Five things to check before going live with your BPM process
Ready to set your BPM process into production?
Based on experience from customer projects, here are some important things to consider for a “healthy” Go-Live:
1) Handle errors in the process model
A typical case for a process error is when an external web service is called via automated activity, and the external system is not available.
By default, the process will be suspended with an error. Starting with 7.31 SP10, you can define a boundary event to automatically handle such errors.
Other reasons for suspended processes could be mapping errors. Check your mappings and make sure that all fields which are marked as mandatory will actually be filled.
2) Set all log levels to “Error”
Logging too much information can have a serious impact on performance. In production, the global log level should be “Error”. In case a specific issue needs to be investigated, only the log levels of the relevant locations should be increased. After the investigation is finished, set the log level back to “Error”.
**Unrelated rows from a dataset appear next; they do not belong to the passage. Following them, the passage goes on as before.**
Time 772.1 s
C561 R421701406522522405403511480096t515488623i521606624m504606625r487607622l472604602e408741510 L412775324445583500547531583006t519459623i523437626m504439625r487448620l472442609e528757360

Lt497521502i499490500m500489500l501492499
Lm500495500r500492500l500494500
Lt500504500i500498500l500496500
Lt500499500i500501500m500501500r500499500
For more information on how to change log levels, see Log Configuration with SAP NetWeaver Administrator – Monitoring – SAP Library
3) Define Administrator roles
SAP BPM has a fine-grained authorization concept: Authorizations and Roles – Business Process Management Security Guide – SAP Library
In general, there are two types of administrator users: technical and “business”.
Technical administrators have full access to NWA, can modify system configuration and manage all processes/tasks. They would have the role “SAP_BPM_SuperAdmin” assigned.
Business administrators have access to NWA but can only manage processes and tasks for which they have been authorized. This happens by defining a respective role or group as “Process Administrator” and “Task Administrator” in the Process Composer.
4) Run performance tests
This becomes more important the more volume and users you expect. Use tools such as JMeter to simulate load on the system.
Identify bottlenecks and check the system configuration. Performance tests should be performed on a hardware similar to the production system.
Also see the official BPM sizing guide.
5) Set up archiving
Without archiving, the system database will continue to grow and queries will take longer over time.
The best option is to set up an archiving job to regularly clean out old processes.
For more on archiving, see Process Data Archiving – Monitoring and Managing BPM Systems, Processes, and Tasks – SAP Library
Obviously, the points I mentioned do not cover all pre-requisites for a successful go-live. There are many more aspects such as NWDI transport, optimal system configuration, user management etc.
For customers having a support contract with SAP, consider to schedule a full health check service for SAP BPM.
Please contact your support contract representative for more details.
Hi Christian,
Very Handy and Useful. thanks for this. 🙂
Regards,
Sid.
Hi Christian,
Excellent article.
About the performance test with jmeter, would it be possible to simulate human actions? For example, simulating a user receiving a webdynpro java task in their UWL, filling some information and approving it.
Best regards.
Jorge
Yes - you can call the task OData services (available from 7.31 SP09) via http in jmeter and thereby complete the task.
If you have an older release you need to wrap the Java API as web service yourself and then call that from jmeter.
Hi Christian,
Excellent Article.
Simple but effective as these are basic and these are usually forgotten about.